I've tried a magnesium sulfate electrolyte, and the product I got was cupric hydroxide (expected)

However, when I tried it in a salt (NaCl) electrolyte, the precipitate I got was this brown mass, that, upon drying seems to turn a dark brown (cupric oxide? Unexpected)

Edit: After drying, the solid is clearly a deep brown colour, though there are small red edges to some of the pieces (aha! perhaps it is cuprous oxide?)

I imagined that electrolysis of copper in a chloride solution would yield cuprous oxide, but instead, I seem to have obtained cupric (I know that the cuprous is relatively unstable and can convert to the cupric state, but I thought that was only at elevated temperatures).

Just curious as to what other copper compounds can be made, as I started using the copper hydroxide as a starting point to make various things (copper acetate, sulphate [unfortunately, I can't seem to find it in stores], copper carbonate, etc etc)

Lastly, is it possible to actually crystallize a solution of CuCl2? The last time I tried (from addition of HCl to cupric hydroxide), I tried to boil away the water, but it left me with a brown/green mess (I figure it's some copper-chloro complex, but maybe someone has a better idea?)

[Edited on 11-10-2005 by Darkblade48]

woelen - 10-10-2005 at 22:56

Electrolyses of NaCl (or any solution with chloride or bromide in it) with copper electrodes gives an increadibly complex mix. Copper forms all kinds of complexes, it even forms mixed valence compounds (which are VERY dark brown) and it forms many oxo-chloride species. Copper chemistry, if studied in more detail, has appeared to me as one of the most complicated transition metal chemistries.
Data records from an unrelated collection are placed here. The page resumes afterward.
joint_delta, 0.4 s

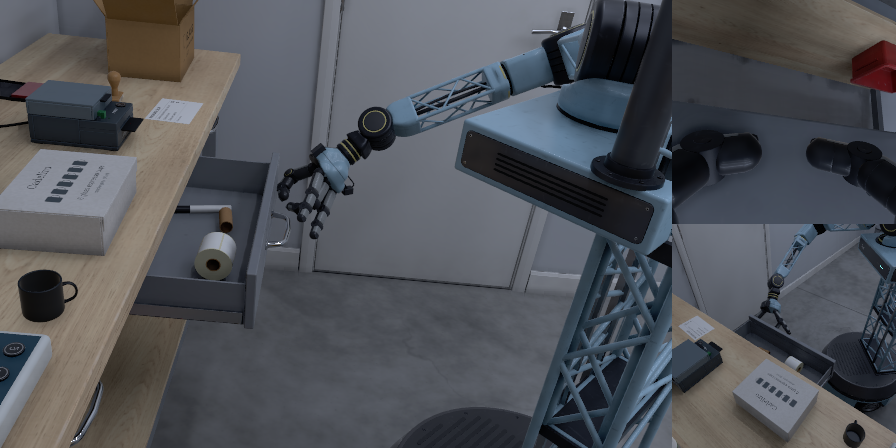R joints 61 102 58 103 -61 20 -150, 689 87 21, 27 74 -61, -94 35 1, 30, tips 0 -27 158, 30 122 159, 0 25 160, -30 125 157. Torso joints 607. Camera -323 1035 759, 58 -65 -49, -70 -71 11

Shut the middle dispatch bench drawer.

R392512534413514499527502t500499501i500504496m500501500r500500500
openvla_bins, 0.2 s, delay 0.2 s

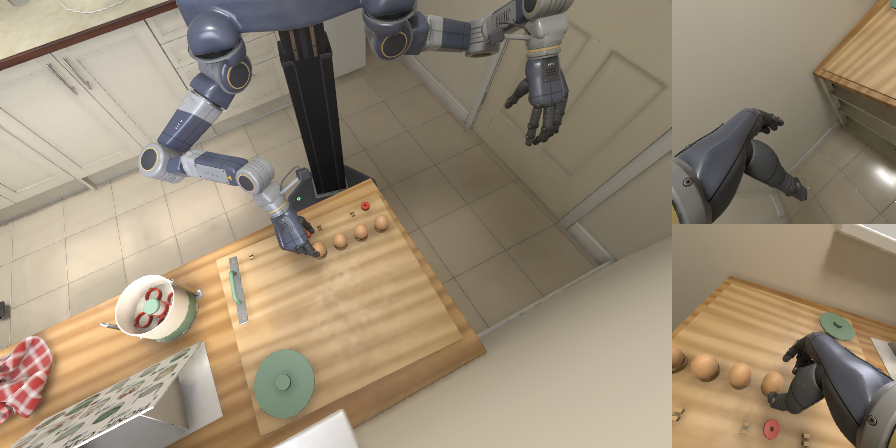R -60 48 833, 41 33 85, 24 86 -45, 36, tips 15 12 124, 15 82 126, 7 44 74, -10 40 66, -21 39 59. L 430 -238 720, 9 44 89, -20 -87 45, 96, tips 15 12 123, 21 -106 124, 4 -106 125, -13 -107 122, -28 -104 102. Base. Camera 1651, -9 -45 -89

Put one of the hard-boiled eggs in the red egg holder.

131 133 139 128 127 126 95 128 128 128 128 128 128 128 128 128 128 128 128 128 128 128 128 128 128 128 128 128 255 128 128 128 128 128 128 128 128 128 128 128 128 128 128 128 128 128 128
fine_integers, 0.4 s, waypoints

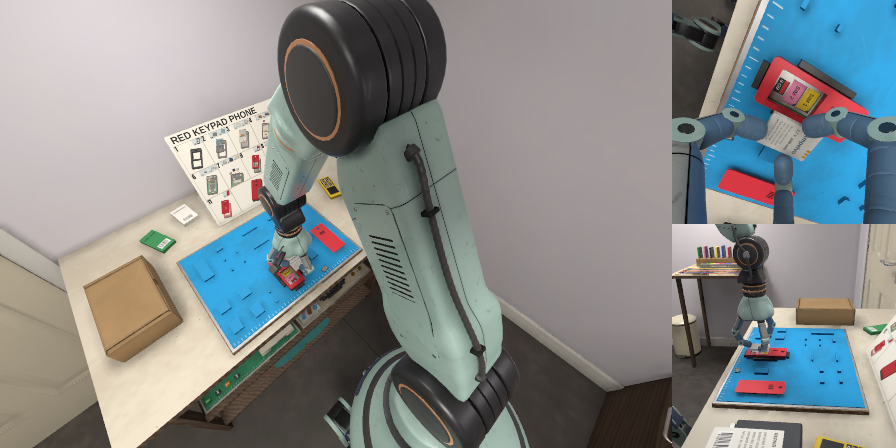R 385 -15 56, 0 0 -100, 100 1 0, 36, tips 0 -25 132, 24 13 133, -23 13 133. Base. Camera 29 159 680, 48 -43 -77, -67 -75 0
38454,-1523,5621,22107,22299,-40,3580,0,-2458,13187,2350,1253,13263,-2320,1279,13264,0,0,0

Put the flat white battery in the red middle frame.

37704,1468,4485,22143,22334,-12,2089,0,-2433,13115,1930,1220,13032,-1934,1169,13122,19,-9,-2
The brown stuff you get most likely is impure copper (I) oxide, contaminated with some copper (II) species. Pure copper (II) oxide is black or very dark brown and pure copper (I) oxide can have any color between bright yellow and brick red, through all shades of orange.

Pure CuCl2 (anhydrous) is brown, sometimes a little like mustard. It is very hygroscopic though. Pure CuCl2.2H2O has a beautiful nice cyan color, quite different from CuSO4.5H2O.

Recently, just out of curiousity, I also did the experiment of heating a solution of CuO in HCl and I obtained a brown/yellow mix, with some green stuff in it. It looked ugly. However, when I added water to it, it dissolved completely and the solution was nice clear and cyan/blue, so apparently the stuff I made was not that bad.

I think that the ugly color and structure also are due to remnants of HCl in the mix and due to partial loss of water. I have found it really hard to obtain nice cyan hydrated copper (II) chloride. The brown stuff, however, can be obtained fairly easily by careful heating from HCl.

Here are some pictures I made of some of my (purchased) samples of CuO and CuCl2.2H2O:

http://woelen.scheikunde.net/science/chem/compounds/cupric_c...
http://woelen.scheikunde.net/science/chem/compounds/cupric_o...

12AX7 - 11-10-2005 at 12:02

You may've also had copper metal sponge deposit. Sometimes when I electrolyze Cu in NaCl, I get a mushy mess of both that's just ugly... it has a brownish color. Obviously this sponge hangs off the cathode, until broken up.

The only Cu2O I ever get from the process is solid orange, much brighter than rust (Fe(OH)3 specifically, which tends to be drab orange-brown). From non-complexing electrolytes I get a low density sky blue precipitate, Cu(OH)2, probably formed by the metal first oxidizing to a microscopic layer of Cu2O, which being a semiconductor is able to be oxidized further to the +2 state.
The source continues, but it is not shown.